I am glad your birthday was special.  Best wishes as you continue to move through the darkness.

CactusFlower

hugs, san. so glad it was a good birthday for you!

sanmagic7

rainy, thanks for that extra encouragement about moving thru the darkness.  loved it! :hug:

thanks, CF.  it was the best. :hug:

even tho i'm still not feeling that heavy weight of trauma darkness engulfing me, i'm still finding myself getting upset at the smallest things, almost like i'm pouting - 'we do this for you, why can't we do that for me?' kind of thing.  it was something between me and my D, and it got straightened out, but for half a day i was bothered.
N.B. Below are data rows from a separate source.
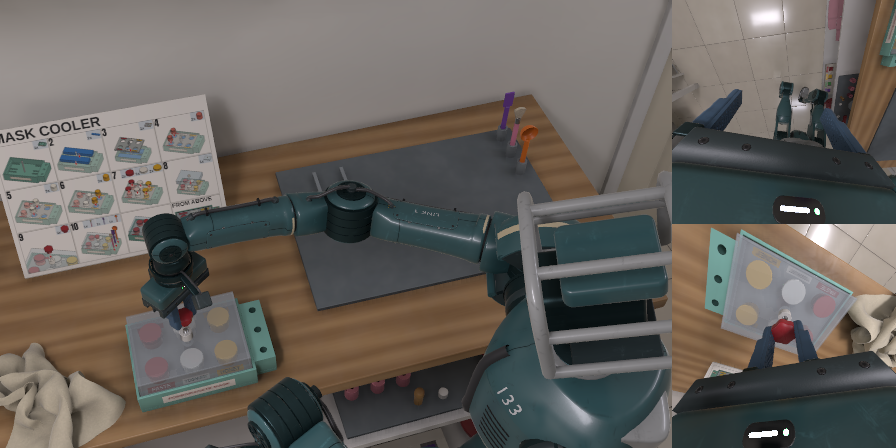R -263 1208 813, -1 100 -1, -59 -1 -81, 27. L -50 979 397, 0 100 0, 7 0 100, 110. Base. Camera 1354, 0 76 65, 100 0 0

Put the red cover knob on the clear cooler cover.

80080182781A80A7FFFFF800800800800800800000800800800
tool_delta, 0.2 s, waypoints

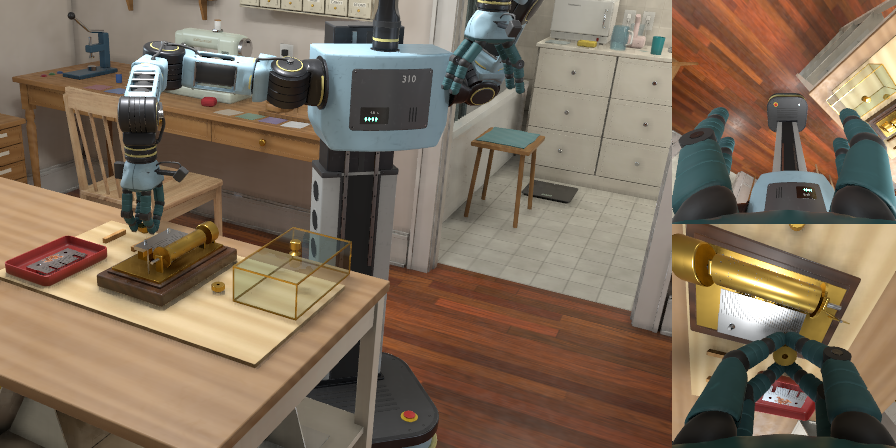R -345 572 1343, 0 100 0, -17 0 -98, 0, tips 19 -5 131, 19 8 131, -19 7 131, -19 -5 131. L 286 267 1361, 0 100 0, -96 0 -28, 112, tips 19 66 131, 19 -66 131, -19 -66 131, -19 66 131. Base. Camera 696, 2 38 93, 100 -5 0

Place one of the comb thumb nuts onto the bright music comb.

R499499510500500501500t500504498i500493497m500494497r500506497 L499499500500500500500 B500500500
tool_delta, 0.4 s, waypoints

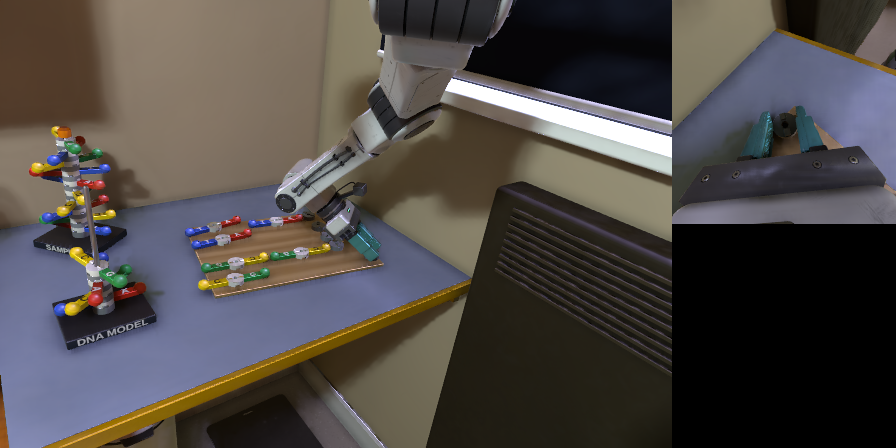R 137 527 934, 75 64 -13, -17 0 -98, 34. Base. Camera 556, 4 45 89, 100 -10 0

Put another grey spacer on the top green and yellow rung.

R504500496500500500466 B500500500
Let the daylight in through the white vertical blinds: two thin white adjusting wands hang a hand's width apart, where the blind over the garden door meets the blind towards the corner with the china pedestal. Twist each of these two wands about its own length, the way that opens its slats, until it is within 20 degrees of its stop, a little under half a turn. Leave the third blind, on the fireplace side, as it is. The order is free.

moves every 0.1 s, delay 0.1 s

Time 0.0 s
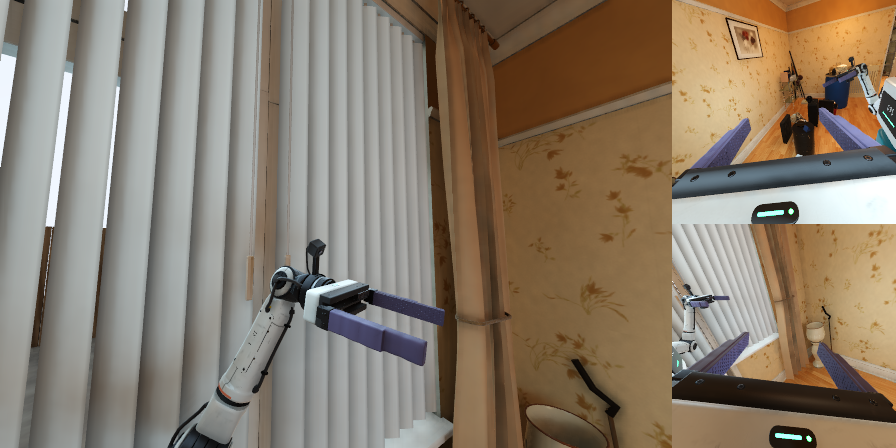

pouting - could that be a little me showing her face?  since i've gotten to the point in my reinvention narrative where i'm 2, it just struck me that these would be the years for pouting to begin.  i don't know that i ever pouted!  that will surely be part of my next round of growing up in a healthy, nurturing atmosphere.  wow - so glad i didn't edit myself.  it opened a door.

Armee

 :hug:

Little toddler San deserves to be a regular loved kid who pouts sometimes. I think you're completely right that's what is happening. You're doing a great job and this really seems like a solid path toward healing. Keep going.

rainydiary

I resonate with expressions from our littlest selves.  I hope giving room for those pouts and expressions releases some things.